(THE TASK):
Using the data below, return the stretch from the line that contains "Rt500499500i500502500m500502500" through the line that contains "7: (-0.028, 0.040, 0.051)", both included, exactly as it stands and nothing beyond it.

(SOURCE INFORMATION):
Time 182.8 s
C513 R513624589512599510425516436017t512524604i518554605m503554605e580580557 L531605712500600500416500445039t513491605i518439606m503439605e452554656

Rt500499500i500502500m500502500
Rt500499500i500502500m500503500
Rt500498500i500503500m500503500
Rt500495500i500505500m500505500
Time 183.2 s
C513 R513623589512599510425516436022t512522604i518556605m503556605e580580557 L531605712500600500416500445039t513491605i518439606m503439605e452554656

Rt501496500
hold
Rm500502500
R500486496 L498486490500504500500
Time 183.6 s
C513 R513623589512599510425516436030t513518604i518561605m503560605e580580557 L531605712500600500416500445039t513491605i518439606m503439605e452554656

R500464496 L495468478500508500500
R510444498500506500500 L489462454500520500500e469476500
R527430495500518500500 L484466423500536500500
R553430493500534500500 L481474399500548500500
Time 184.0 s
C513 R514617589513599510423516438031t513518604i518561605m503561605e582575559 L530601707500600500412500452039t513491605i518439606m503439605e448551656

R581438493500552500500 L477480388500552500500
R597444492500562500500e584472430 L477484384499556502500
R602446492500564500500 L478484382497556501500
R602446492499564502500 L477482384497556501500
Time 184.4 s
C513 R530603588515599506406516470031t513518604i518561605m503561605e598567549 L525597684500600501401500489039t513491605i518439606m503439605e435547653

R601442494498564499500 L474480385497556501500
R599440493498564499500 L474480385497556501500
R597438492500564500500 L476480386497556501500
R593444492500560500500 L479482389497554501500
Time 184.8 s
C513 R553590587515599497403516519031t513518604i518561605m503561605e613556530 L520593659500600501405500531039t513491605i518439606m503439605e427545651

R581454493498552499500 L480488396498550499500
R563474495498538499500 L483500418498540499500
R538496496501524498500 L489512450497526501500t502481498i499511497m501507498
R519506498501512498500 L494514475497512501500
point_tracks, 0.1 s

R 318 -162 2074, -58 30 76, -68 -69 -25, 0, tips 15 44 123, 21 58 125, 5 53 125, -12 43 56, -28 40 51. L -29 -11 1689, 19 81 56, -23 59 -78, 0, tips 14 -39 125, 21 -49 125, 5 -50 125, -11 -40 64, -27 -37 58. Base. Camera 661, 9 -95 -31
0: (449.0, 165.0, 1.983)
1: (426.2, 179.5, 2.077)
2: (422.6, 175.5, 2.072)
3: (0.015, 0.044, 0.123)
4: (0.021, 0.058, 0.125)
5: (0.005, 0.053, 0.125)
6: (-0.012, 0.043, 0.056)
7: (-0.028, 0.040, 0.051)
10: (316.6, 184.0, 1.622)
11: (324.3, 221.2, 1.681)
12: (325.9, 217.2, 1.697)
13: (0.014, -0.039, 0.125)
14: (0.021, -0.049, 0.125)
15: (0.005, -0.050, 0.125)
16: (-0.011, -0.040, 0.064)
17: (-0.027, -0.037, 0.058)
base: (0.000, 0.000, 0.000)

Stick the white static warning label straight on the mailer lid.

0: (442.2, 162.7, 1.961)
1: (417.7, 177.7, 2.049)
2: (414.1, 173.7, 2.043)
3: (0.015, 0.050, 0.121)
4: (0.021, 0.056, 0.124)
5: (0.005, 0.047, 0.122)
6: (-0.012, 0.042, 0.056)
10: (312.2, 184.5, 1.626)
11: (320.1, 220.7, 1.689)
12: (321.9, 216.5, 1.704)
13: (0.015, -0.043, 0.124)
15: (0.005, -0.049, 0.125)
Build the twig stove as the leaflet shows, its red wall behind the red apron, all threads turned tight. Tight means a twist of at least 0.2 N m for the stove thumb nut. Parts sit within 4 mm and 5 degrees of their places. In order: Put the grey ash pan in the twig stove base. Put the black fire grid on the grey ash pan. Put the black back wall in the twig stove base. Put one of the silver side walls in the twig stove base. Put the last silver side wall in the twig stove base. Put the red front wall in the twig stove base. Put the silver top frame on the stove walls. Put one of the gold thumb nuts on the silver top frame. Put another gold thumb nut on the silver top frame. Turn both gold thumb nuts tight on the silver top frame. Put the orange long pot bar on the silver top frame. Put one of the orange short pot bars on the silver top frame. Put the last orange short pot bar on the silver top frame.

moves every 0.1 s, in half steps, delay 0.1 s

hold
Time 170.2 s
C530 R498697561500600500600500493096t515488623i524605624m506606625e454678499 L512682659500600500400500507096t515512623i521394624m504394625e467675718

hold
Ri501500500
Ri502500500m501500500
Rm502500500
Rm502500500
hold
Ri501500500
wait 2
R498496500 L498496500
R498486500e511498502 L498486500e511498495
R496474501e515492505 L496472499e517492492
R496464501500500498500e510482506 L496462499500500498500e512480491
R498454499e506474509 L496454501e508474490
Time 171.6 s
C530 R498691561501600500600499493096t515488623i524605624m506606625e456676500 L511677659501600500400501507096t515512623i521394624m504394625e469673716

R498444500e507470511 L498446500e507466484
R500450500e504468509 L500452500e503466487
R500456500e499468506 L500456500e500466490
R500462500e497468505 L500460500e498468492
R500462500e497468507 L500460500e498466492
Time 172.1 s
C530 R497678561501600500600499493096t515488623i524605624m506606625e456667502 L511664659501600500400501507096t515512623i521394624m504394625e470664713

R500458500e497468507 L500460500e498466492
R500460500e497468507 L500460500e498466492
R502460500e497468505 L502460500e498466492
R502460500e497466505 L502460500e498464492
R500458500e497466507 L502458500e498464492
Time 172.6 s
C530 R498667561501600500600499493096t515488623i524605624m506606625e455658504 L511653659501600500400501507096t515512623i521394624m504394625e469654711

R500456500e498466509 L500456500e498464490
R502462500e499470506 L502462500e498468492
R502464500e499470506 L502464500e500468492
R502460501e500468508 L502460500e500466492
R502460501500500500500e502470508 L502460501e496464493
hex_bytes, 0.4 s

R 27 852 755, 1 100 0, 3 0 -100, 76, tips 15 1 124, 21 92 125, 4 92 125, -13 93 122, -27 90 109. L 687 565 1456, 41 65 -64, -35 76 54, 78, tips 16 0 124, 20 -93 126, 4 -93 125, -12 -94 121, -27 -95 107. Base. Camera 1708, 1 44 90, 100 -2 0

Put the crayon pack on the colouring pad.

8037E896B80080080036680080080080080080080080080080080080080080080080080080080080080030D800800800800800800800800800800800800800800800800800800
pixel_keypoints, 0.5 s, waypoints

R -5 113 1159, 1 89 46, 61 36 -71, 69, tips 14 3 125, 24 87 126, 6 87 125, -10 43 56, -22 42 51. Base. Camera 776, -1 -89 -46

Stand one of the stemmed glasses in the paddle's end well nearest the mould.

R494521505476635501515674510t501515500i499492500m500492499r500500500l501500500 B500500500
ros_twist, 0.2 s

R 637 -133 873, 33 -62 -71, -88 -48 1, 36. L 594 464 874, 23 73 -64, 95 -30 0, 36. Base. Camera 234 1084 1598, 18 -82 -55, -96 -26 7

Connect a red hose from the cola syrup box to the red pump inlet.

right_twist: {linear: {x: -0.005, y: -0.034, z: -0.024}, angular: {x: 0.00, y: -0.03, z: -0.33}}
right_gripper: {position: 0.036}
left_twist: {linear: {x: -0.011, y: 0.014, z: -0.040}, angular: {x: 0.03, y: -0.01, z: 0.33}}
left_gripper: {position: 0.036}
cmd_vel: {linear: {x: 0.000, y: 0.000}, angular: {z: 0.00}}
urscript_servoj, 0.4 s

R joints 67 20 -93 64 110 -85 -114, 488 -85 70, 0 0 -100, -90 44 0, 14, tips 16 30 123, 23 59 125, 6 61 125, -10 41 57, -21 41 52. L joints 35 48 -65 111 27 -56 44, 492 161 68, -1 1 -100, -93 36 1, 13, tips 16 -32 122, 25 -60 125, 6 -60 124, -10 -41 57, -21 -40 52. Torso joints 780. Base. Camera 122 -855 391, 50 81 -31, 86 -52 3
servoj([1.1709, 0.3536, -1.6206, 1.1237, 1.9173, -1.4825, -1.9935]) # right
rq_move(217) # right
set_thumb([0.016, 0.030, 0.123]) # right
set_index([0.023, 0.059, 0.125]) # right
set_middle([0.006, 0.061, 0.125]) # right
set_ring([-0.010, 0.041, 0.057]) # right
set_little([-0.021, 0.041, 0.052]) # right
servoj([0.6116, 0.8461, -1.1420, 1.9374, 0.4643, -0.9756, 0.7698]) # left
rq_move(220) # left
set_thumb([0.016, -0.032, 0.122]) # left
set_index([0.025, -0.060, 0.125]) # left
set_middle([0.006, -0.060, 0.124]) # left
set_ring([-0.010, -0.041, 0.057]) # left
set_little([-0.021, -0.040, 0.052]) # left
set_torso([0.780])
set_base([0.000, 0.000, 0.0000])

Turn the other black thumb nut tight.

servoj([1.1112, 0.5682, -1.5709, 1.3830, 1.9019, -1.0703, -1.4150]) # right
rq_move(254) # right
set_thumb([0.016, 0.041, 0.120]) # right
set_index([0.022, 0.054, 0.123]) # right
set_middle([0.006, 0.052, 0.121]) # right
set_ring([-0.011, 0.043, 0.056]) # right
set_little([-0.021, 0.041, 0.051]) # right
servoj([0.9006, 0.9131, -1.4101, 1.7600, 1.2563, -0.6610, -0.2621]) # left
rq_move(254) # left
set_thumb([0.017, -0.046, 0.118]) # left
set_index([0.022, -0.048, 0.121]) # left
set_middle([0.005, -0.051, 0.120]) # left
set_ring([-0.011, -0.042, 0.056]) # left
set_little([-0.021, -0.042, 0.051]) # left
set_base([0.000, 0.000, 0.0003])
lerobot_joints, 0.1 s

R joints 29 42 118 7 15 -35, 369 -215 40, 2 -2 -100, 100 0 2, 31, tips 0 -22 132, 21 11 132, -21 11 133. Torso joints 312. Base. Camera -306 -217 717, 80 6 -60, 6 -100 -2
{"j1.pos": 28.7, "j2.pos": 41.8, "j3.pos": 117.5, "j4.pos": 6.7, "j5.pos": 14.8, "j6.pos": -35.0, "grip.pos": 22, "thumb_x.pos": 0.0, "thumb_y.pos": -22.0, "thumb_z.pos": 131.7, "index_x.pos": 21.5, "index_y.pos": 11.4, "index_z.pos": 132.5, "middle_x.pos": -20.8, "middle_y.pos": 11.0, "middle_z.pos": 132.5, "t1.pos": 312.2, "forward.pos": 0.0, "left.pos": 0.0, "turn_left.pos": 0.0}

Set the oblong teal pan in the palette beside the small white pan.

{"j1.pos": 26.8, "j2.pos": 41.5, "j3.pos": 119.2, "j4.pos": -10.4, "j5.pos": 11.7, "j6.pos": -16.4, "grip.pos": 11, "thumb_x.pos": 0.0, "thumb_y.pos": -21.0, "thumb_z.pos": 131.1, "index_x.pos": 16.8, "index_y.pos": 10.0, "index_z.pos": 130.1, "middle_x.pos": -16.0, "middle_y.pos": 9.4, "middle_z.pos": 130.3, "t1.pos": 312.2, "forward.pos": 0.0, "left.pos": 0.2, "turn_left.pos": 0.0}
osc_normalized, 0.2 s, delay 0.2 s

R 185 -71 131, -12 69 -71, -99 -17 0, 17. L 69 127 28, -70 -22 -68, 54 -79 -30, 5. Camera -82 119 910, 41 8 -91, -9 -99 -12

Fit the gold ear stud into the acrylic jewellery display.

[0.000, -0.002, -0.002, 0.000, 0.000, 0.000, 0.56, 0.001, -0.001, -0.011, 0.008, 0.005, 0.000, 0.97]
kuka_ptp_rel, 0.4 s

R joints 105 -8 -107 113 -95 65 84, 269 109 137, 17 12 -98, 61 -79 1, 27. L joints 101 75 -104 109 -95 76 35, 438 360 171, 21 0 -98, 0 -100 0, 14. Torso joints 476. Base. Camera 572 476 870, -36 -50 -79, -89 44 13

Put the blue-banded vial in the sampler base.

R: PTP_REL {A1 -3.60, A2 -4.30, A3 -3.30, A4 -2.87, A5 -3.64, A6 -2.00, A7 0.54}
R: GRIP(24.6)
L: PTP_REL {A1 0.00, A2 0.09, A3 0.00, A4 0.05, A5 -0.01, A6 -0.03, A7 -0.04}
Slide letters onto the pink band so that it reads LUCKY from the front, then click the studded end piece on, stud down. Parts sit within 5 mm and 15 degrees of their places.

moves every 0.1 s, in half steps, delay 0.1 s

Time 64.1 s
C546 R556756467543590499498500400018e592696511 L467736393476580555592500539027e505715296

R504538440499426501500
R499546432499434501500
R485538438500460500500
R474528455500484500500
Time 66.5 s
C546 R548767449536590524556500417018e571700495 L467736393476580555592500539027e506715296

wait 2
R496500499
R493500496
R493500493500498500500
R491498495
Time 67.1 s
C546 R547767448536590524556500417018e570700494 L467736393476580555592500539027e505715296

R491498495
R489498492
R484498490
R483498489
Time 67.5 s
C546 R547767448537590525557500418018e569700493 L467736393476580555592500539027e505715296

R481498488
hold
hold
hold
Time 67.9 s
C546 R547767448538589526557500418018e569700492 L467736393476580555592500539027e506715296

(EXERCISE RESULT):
Rt500499500i500502500m500502500
Rt500499500i500502500m500503500
Rt500498500i500503500m500503500
Rt500495500i500505500m500505500
Time 183.2 s
C513 R513623589512599510425516436022t512522604i518556605m503556605e580580557 L531605712500600500416500445039t513491605i518439606m503439605e452554656

Rt501496500
hold
Rm500502500
R500486496 L498486490500504500500
Time 183.6 s
C513 R513623589512599510425516436030t513518604i518561605m503560605e580580557 L531605712500600500416500445039t513491605i518439606m503439605e452554656

R500464496 L495468478500508500500
R510444498500506500500 L489462454500520500500e469476500
R527430495500518500500 L484466423500536500500
R553430493500534500500 L481474399500548500500
Time 184.0 s
C513 R514617589513599510423516438031t513518604i518561605m503561605e582575559 L530601707500600500412500452039t513491605i518439606m503439605e448551656

R581438493500552500500 L477480388500552500500
R597444492500562500500e584472430 L477484384499556502500
R602446492500564500500 L478484382497556501500
R602446492499564502500 L477482384497556501500
Time 184.4 s
C513 R530603588515599506406516470031t513518604i518561605m503561605e598567549 L525597684500600501401500489039t513491605i518439606m503439605e435547653

R601442494498564499500 L474480385497556501500
R599440493498564499500 L474480385497556501500
R597438492500564500500 L476480386497556501500
R593444492500560500500 L479482389497554501500
Time 184.8 s
C513 R553590587515599497403516519031t513518604i518561605m503561605e613556530 L520593659500600501405500531039t513491605i518439606m503439605e427545651

R581454493498552499500 L480488396498550499500
R563474495498538499500 L483500418498540499500
R538496496501524498500 L489512450497526501500t502481498i499511497m501507498
R519506498501512498500 L494514475497512501500
point_tracks, 0.1 s

R 318 -162 2074, -58 30 76, -68 -69 -25, 0, tips 15 44 123, 21 58 125, 5 53 125, -12 43 56, -28 40 51. L -29 -11 1689, 19 81 56, -23 59 -78, 0, tips 14 -39 125, 21 -49 125, 5 -50 125, -11 -40 64, -27 -37 58. Base. Camera 661, 9 -95 -31
0: (449.0, 165.0, 1.983)
1: (426.2, 179.5, 2.077)
2: (422.6, 175.5, 2.072)
3: (0.015, 0.044, 0.123)
4: (0.021, 0.058, 0.125)
5: (0.005, 0.053, 0.125)
6: (-0.012, 0.043, 0.056)
7: (-0.028, 0.040, 0.051)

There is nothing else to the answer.